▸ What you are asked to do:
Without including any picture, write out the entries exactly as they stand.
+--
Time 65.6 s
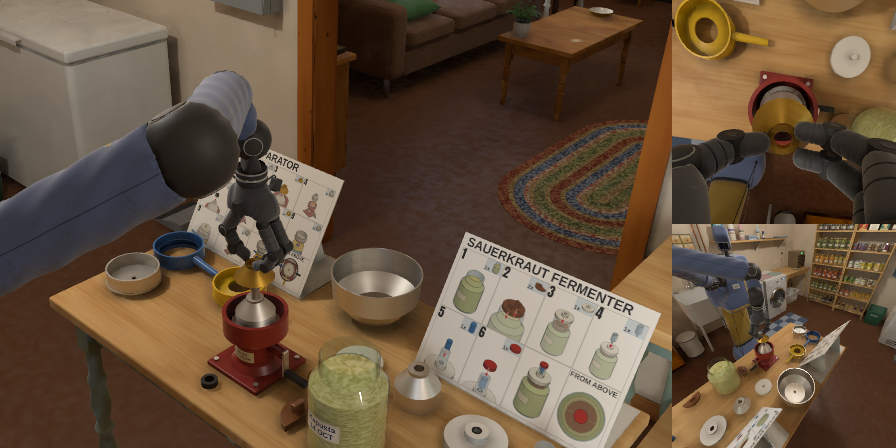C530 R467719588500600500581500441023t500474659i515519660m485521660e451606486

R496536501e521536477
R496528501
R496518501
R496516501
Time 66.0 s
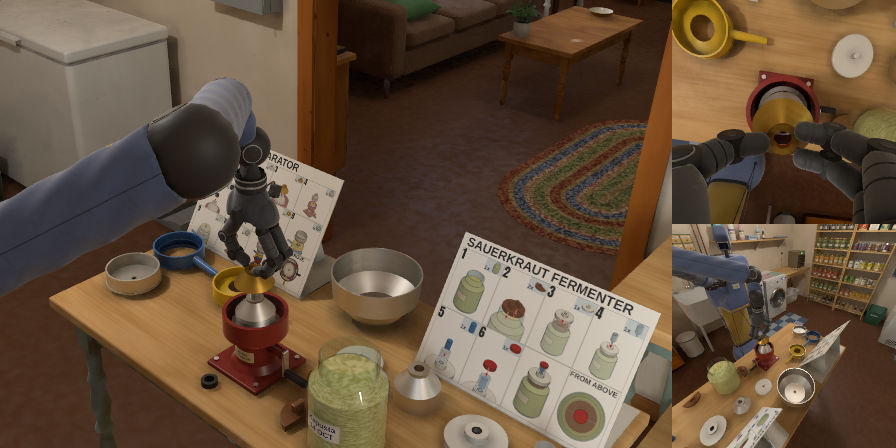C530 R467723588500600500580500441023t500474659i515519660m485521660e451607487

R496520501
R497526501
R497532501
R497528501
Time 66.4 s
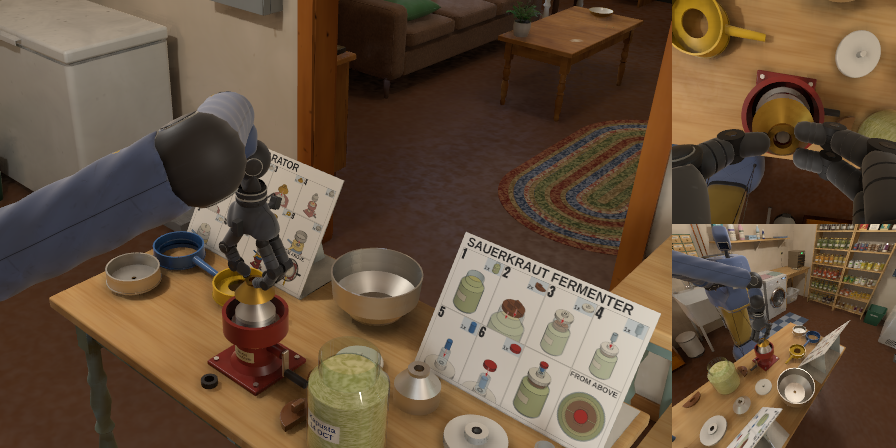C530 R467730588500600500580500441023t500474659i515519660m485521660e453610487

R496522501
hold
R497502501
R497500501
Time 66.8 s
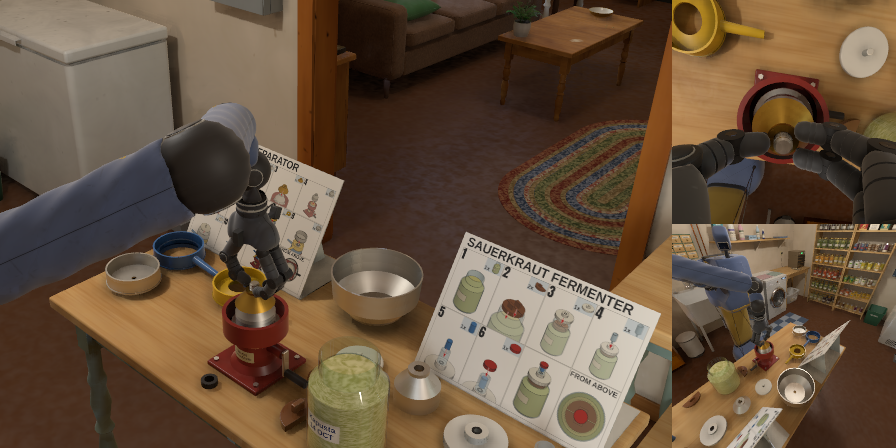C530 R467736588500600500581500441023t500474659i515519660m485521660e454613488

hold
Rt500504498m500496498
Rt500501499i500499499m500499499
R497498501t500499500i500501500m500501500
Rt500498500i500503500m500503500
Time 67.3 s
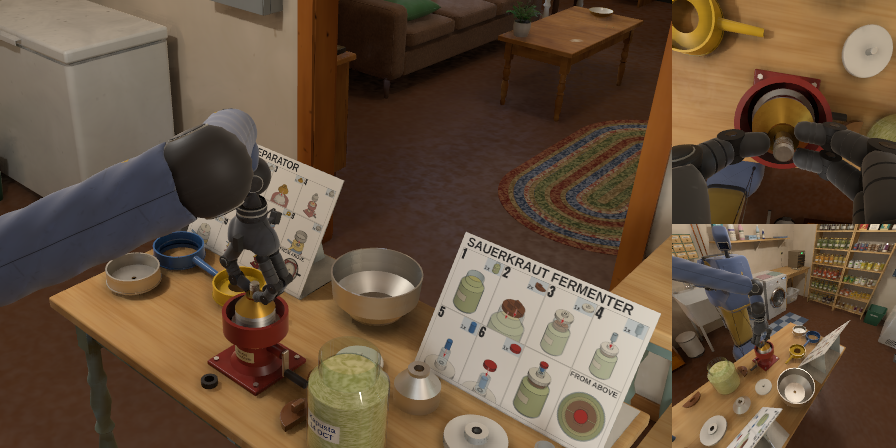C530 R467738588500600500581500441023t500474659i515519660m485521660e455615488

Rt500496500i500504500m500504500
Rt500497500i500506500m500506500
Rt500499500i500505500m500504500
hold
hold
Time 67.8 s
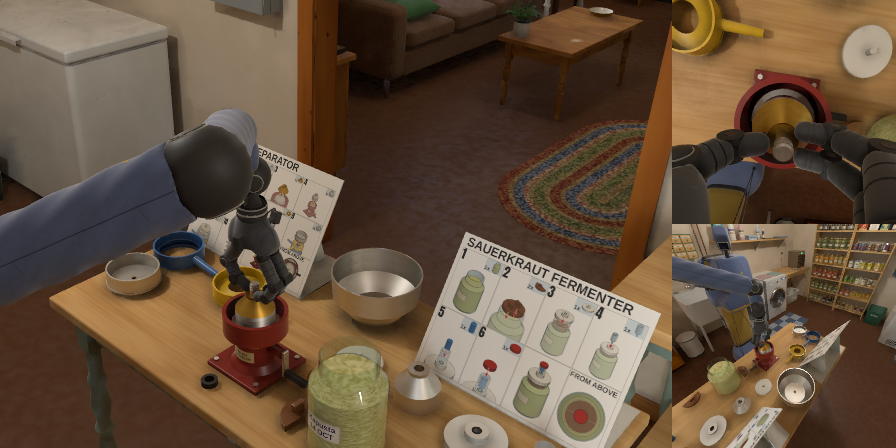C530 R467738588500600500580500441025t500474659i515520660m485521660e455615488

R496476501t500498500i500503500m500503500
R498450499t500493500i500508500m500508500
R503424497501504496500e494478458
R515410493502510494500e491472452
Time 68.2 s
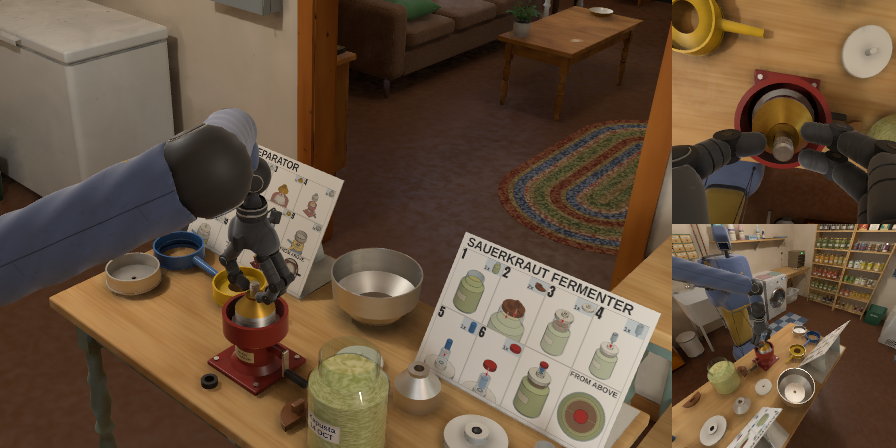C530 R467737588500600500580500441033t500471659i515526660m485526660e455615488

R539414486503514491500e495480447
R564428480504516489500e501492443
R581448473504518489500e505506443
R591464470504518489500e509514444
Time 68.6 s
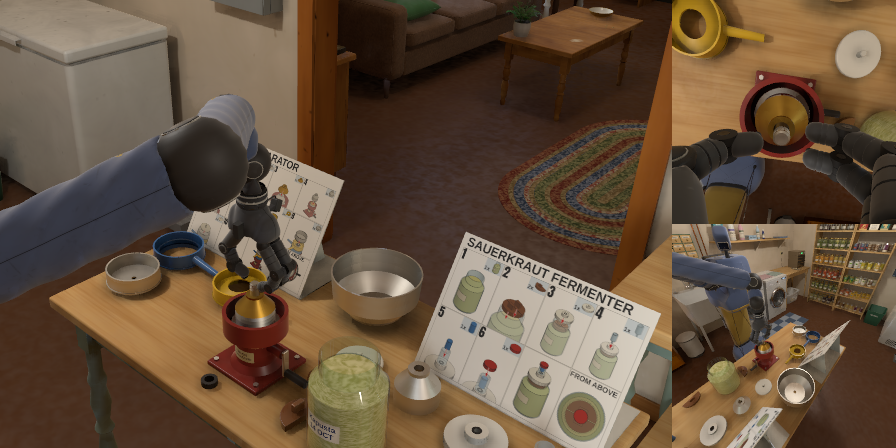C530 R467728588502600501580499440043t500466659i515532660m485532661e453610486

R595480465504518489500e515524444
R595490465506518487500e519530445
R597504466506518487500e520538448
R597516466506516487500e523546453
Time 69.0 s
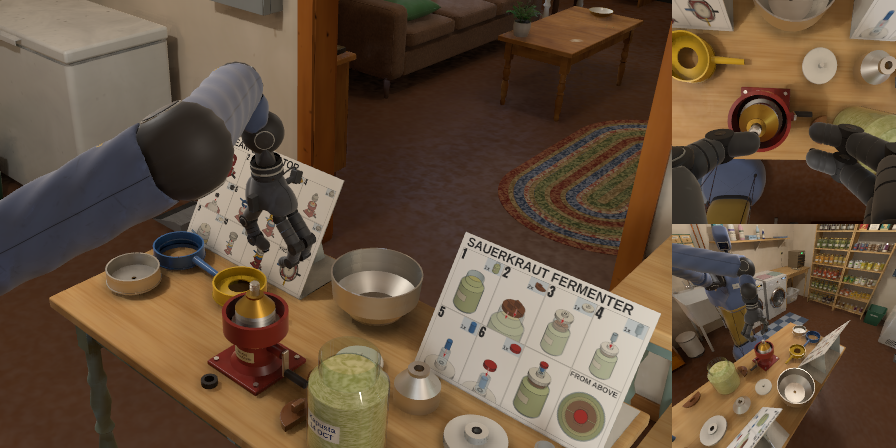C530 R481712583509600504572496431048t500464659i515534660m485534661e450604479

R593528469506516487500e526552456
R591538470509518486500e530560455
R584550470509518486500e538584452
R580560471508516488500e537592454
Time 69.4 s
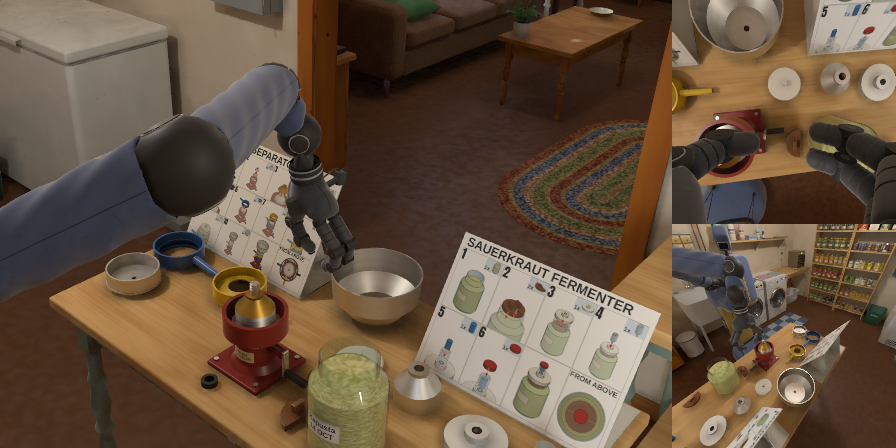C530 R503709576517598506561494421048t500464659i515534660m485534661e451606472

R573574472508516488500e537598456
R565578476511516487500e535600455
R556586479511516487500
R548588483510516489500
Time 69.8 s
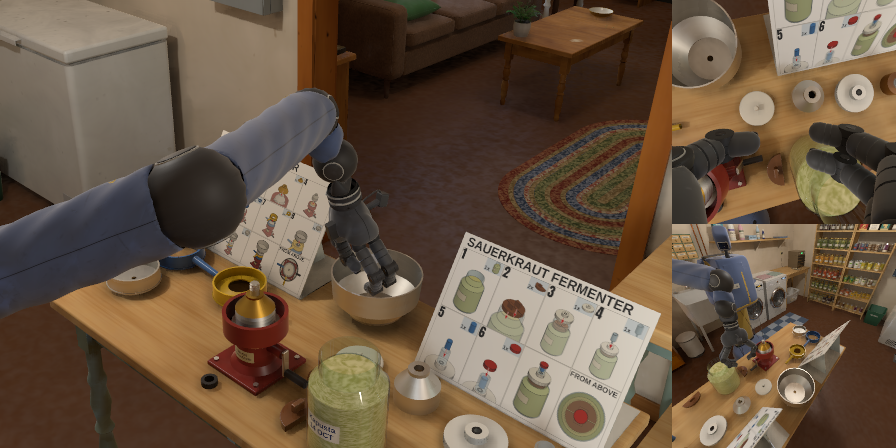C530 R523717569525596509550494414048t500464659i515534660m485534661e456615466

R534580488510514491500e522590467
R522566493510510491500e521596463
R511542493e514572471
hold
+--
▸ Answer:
Time 65.6 s
C530 R467719588500600500581500441023t500474659i515519660m485521660e451606486

R496536501e521536477
R496528501
R496518501
R496516501
Time 66.0 s
C530 R467723588500600500580500441023t500474659i515519660m485521660e451607487

R496520501
R497526501
R497532501
R497528501
Time 66.4 s
C530 R467730588500600500580500441023t500474659i515519660m485521660e453610487

R496522501
hold
R497502501
R497500501
Time 66.8 s
C530 R467736588500600500581500441023t500474659i515519660m485521660e454613488

hold
Rt500504498m500496498
Rt500501499i500499499m500499499
R497498501t500499500i500501500m500501500
Rt500498500i500503500m500503500
Time 67.3 s
C530 R467738588500600500581500441023t500474659i515519660m485521660e455615488

Rt500496500i500504500m500504500
Rt500497500i500506500m500506500
Rt500499500i500505500m500504500
hold
hold
Time 67.8 s
C530 R467738588500600500580500441025t500474659i515520660m485521660e455615488

R496476501t500498500i500503500m500503500
R498450499t500493500i500508500m500508500
R503424497501504496500e494478458
R515410493502510494500e491472452
Time 68.2 s
C530 R467737588500600500580500441033t500471659i515526660m485526660e455615488

R539414486503514491500e495480447
R564428480504516489500e501492443
R581448473504518489500e505506443
R591464470504518489500e509514444
Time 68.6 s
C530 R467728588502600501580499440043t500466659i515532660m485532661e453610486

R595480465504518489500e515524444
R595490465506518487500e519530445
R597504466506518487500e520538448
R597516466506516487500e523546453
Time 69.0 s
C530 R481712583509600504572496431048t500464659i515534660m485534661e450604479

R593528469506516487500e526552456
R591538470509518486500e530560455
R584550470509518486500e538584452
R580560471508516488500e537592454
Time 69.4 s
C530 R503709576517598506561494421048t500464659i515534660m485534661e451606472

R573574472508516488500e537598456
R565578476511516487500e535600455
R556586479511516487500
R548588483510516489500
Time 69.8 s
C530 R523717569525596509550494414048t500464659i515534660m485534661e456615466

R534580488510514491500e522590467
R522566493510510491500e521596463
R511542493e514572471
hold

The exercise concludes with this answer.